The concept is intriguing, "Create a program that learns all there is to know, off the net." What amazes me is that others don't try the same thing. It doesn't take a team of A.I. types from Stamford to kick start this program. The cost is a Netbook, even Nigerian Princes could afford this. I'm trying figure out how economic competitors could take advantage of this. I can see how the U.S.P.T. could use this to help evaluate prior art, and common usage. I'm thinking that an interface to a "Real World Simulator" would be the next step toward usefulness.

already been done (4, Informative)

phantomfive (622387) | more than 4 years ago | (#30792588)

There is simply no existing database to tell computers that "cups" are kinds of "dishware" and that "calculators" are types of "electronics." NELL could create a massive database like this, which would be extremely valuable to other AI researchers.

This is what they are trying to do, based on information they glean from the internet. It's already been done, with Cyc [wikipedia.org] . The major difference seems to be that Cyc was built by hand, and cost a lot more. It will be interesting to see if this experiment results in a higher or lower quality database.

Also, I question their assertion that it would be extremely valuable to other AI researchers. Cyc has been around for a while now, and nothing really exciting has come of it. I'm not sure why this would be any different.

Re:already been done (1)

Pennidren (1211474) | more than 4 years ago | (#30792736)

I'm not sure why this would be any different.

Yeah, the connections my brain developed over time in its own unique manner as I learned is exactly the same as a bunch of books put into bits. Not any different at all.

Re:already been done (4, Informative)

phantomfive (622387) | more than 4 years ago | (#30793018)

Oh this comment is beautiful for its confident ignorance.

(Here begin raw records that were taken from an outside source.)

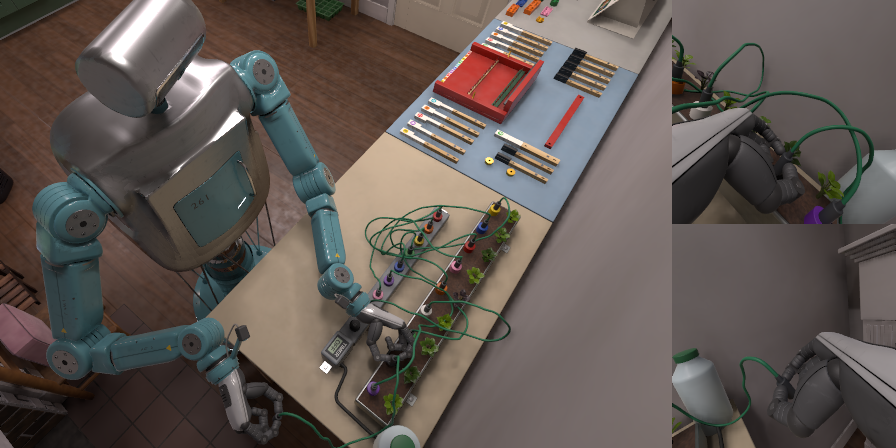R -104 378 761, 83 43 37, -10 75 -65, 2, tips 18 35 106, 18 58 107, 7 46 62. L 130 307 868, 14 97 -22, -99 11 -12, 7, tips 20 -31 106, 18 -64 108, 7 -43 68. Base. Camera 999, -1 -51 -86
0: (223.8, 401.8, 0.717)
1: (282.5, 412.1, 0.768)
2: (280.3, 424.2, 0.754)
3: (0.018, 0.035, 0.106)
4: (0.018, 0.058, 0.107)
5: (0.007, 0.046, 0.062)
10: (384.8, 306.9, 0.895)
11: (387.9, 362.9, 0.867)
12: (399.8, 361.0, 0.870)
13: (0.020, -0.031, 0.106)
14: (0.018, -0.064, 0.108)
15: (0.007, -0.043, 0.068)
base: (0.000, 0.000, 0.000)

What you have done is identified a difference between the two systems, and then claimed that this difference is in some way significant. You do this without knowing the implications of the difference, without entirely understanding the difference, and without presenting any evidence that this particular difference matters at all. In short, you think you understand what matters, but in reality you don't.

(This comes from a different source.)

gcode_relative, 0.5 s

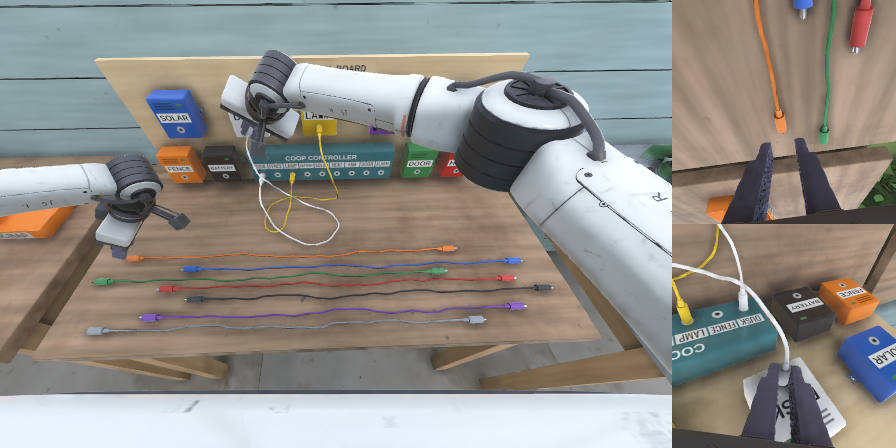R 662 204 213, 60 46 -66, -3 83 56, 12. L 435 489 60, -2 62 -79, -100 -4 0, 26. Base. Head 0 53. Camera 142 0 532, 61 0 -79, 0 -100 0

But fear not, you are in good company with your ignorance: this particularly pernicious fallacy is one that has plagued AI researchers for a long time. It happened with cyc: the founders were sure that if we just had a database big enough, it would result in intelligent machines. They didn't know how, but they were sure it would.

Before them there were master systems, neural networks (long story), natural language translation, and many more that I'm sure I'm forgetting. In all of these cases researchers were certain that their system held the key to vast wonders, only because they had not spent much time thinking about what they were actually trying to accomplish. In most of these cases it would have been obvious that human-level intelligence wasn't going to result, if they had spent more time investigating how the brain works and less time chasing their pet solution.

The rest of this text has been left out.